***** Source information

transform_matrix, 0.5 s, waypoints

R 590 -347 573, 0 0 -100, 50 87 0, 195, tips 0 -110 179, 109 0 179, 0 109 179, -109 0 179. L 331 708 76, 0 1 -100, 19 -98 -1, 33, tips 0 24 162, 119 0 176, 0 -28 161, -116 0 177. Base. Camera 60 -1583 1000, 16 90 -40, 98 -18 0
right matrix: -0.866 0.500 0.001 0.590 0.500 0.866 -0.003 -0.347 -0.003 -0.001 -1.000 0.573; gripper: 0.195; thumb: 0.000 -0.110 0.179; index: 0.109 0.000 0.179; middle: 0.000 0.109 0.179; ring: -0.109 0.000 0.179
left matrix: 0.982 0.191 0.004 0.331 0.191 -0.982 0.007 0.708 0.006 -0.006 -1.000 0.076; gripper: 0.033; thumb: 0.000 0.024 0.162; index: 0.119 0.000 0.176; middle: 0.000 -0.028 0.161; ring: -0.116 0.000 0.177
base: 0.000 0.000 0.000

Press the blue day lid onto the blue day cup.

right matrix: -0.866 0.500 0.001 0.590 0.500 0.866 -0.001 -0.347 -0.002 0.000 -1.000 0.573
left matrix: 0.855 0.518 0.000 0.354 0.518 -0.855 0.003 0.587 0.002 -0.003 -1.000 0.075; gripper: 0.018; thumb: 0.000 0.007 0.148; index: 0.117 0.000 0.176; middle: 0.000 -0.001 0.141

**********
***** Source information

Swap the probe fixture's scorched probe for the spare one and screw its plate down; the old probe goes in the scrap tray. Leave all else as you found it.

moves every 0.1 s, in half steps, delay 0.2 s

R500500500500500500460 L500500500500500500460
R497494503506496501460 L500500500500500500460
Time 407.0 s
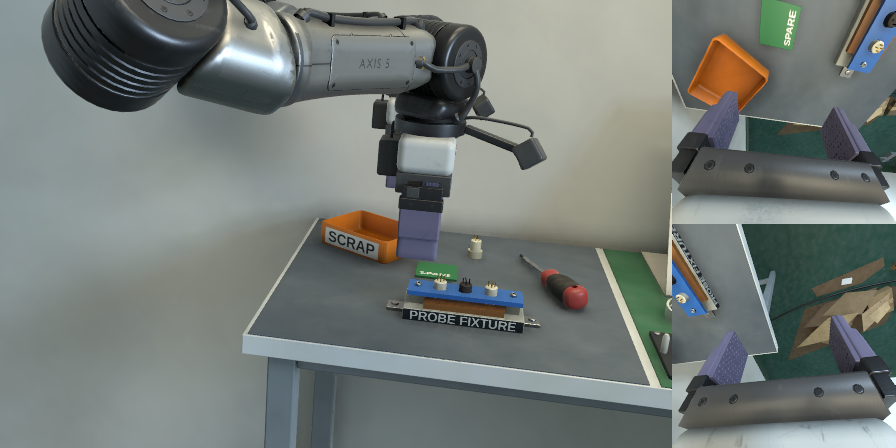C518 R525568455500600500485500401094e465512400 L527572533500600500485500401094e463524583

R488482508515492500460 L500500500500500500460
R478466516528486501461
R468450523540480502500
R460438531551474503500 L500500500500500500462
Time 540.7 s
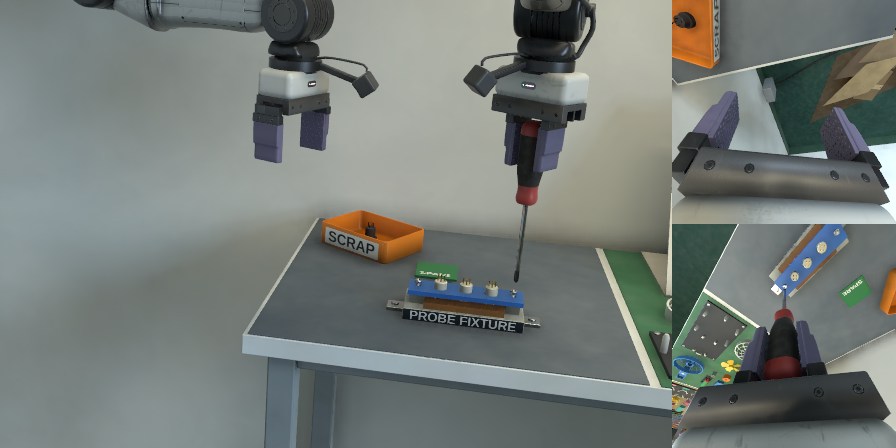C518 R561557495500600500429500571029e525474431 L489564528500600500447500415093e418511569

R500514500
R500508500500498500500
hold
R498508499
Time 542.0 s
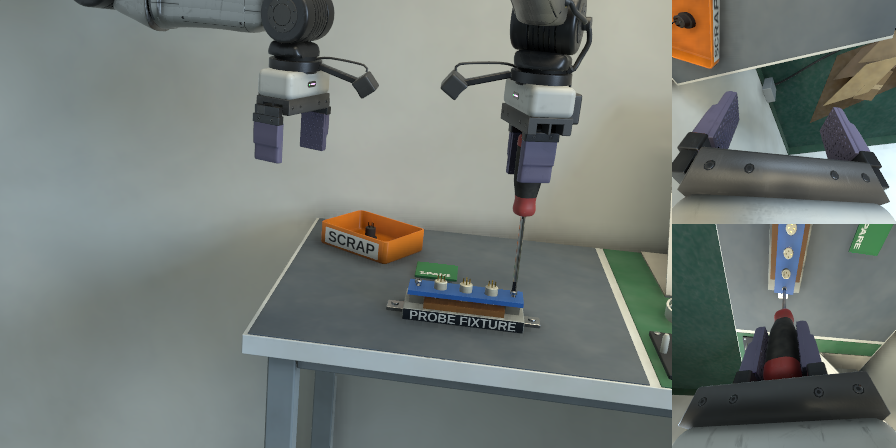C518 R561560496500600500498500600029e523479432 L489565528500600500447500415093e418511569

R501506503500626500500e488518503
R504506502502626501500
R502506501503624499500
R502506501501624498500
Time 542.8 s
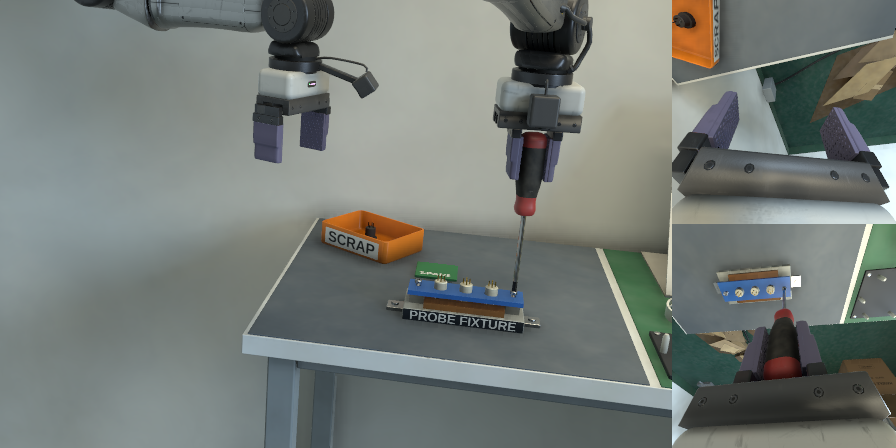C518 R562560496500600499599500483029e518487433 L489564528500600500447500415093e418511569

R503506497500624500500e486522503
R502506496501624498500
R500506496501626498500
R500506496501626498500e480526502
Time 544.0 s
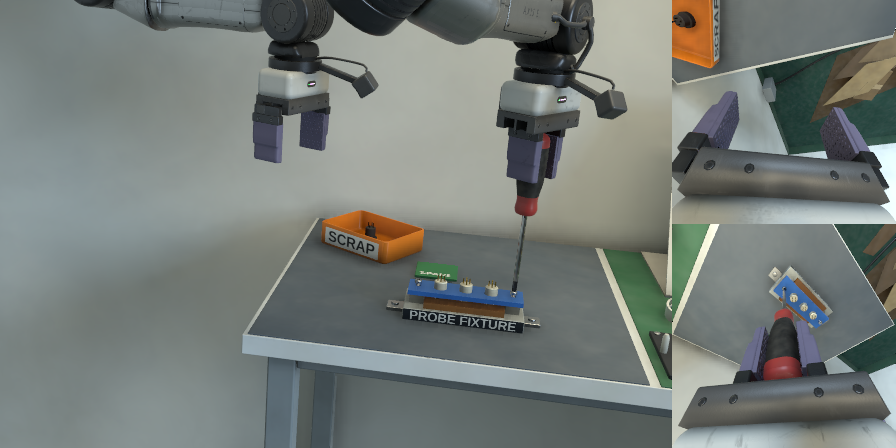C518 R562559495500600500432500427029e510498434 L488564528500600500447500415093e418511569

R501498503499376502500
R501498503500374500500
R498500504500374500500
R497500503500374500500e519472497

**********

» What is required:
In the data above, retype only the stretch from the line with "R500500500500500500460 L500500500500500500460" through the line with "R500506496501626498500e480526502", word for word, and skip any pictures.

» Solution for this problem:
R500500500500500500460 L500500500500500500460
R497494503506496501460 L500500500500500500460
Time 407.0 s
C518 R525568455500600500485500401094e465512400 L527572533500600500485500401094e463524583

R488482508515492500460 L500500500500500500460
R478466516528486501461
R468450523540480502500
R460438531551474503500 L500500500500500500462
Time 540.7 s
C518 R561557495500600500429500571029e525474431 L489564528500600500447500415093e418511569

R500514500
R500508500500498500500
hold
R498508499
Time 542.0 s
C518 R561560496500600500498500600029e523479432 L489565528500600500447500415093e418511569

R501506503500626500500e488518503
R504506502502626501500
R502506501503624499500
R502506501501624498500
Time 542.8 s
C518 R562560496500600499599500483029e518487433 L489564528500600500447500415093e418511569

R503506497500624500500e486522503
R502506496501624498500
R500506496501626498500
R500506496501626498500e480526502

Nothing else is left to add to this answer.